An online interface to our approach can be found at http://www.MatrixCalculus.org.
Sören Laue
Apr. 16, 3:00 pm Harnessing second order optimizers from deep learning frameworks
-Recording, slides, GitHub, PyPI, Read the Docs
Have you ever wanted to use a second order optimizer on code written in TensorFlow or PyTorch? What about optimizing a dictionary of tensors using SciPy minimize? If so, a lot of troublesome glue code was probably needed. For another way, look no further than the dict-minimize package, which takes care of everything and lets users easily optimize objectives implemented in TensorFlow, PyTorch, or JAX.
Ryan Turner
Apr. 22, 1:30 pm Factor Graph Grammars for Probabilistic Modeling
-Recording, slides, fggs / HRG survey, Graph & AMR parsing, MT
Probabilistic graphical models (PGMs) are a powerful method for specifying probability distributions. However, they are unable to represent some of the most popular models used in NLP, such as HMMs and PCFGs (since PGMs assume a fixed number of random variables, while HMMs and PCFGs can generate sentences of arbitrary length). In this talk, I will present factor graph grammars (FGGs), an extension of PGMs that is able to capture these models and many others. A FGG is a type of grammar, called a hyperedge replacement graph grammar, which generates a (possibly infinite) set of factor graphs. Conveniently, inference can be done over the FGG without enumerating all the factor graphs in the set. For finite variable domains (but possibly infinite sets of graphs), a generalization of variable elimination to FGGs allows exact and tractable inference in many situations. This talk will introduce the FGG formalism and present that inference algorithm.
Darcey Riley
Torsten Scholak

If you would like to sign up to present or wish to receive updates from the mailing list, please reach out to the organizer via the following address: breandan dot considine at mail dot mcgill dot ca.

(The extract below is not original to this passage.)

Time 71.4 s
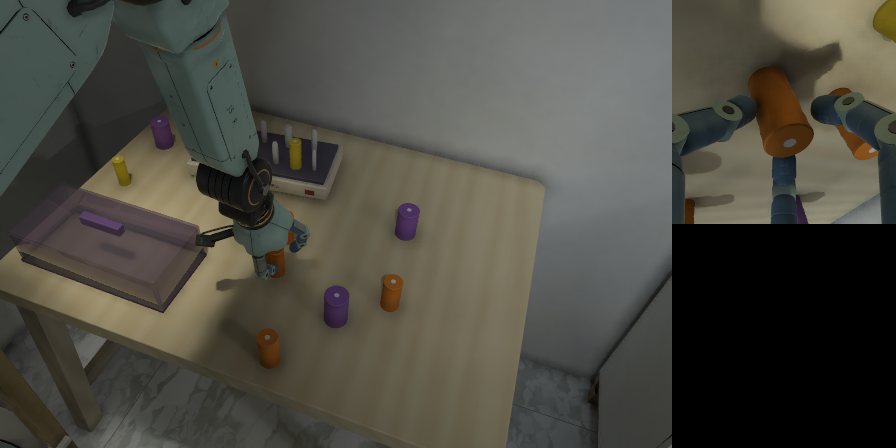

A few recent papers on differential, integral and logical calculi are listed for illustrative purposes below, following the general theme of topics we plan to discuss. Other suggested reading materials are also welcome!

### Differential

Differentiable programming concerns the calculus of infinitesimal change and change propagation through a computation graph. This subject is the original and primary focus of this reading group.

### Integral

We will also discuss some topics in automatic integration or probabilistic programming, i.e. the study of volume, density and how to derive their exact or approximate quantity.

### Logical

Finally, we plan to discuss some related topics in other logical calculi, including combinatory logic, sequent calculus and other formal systems. This material will be primarily introductory and no prior experience is expected or required.